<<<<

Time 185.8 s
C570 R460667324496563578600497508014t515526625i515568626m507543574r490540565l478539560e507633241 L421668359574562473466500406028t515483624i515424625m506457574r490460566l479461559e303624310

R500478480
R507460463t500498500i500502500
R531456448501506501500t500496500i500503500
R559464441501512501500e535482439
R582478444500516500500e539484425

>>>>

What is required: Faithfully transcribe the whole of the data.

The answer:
Time 185.8 s
C570 R460667324496563578600497508014t515526625i515568626m507543574r490540565l478539560e507633241 L421668359574562473466500406028t515483624i515424625m506457574r490460566l479461559e303624310

R500478480
R507460463t500498500i500502500
R531456448501506501500t500496500i500503500
R559464441501512501500e535482439
R582478444500516500500e539484425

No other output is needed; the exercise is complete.